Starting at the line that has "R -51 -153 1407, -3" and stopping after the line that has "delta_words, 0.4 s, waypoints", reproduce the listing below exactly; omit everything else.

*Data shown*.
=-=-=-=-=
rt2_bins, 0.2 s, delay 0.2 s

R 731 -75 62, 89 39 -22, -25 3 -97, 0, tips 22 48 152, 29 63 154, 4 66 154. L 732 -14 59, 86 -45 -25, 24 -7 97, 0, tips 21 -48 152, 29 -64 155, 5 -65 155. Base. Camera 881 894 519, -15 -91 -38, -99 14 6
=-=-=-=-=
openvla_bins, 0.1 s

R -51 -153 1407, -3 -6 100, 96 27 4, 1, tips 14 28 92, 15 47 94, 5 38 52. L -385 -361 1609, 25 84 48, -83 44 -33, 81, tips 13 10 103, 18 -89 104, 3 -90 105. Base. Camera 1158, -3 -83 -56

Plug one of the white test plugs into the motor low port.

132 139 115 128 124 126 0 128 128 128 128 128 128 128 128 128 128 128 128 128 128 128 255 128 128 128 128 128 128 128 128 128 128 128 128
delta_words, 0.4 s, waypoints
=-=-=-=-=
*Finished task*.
R -51 -153 1407, -3 -6 100, 96 27 4, 1, tips 14 28 92, 15 47 94, 5 38 52. L -385 -361 1609, 25 84 48, -83 44 -33, 81, tips 13 10 103, 18 -89 104, 3 -90 105. Base. Camera 1158, -3 -83 -56

Plug one of the white test plugs into the motor low port.

132 139 115 128 124 126 0 128 128 128 128 128 128 128 128 128 128 128 128 128 128 128 255 128 128 128 128 128 128 128 128 128 128 128 128
delta_words, 0.4 s, waypoints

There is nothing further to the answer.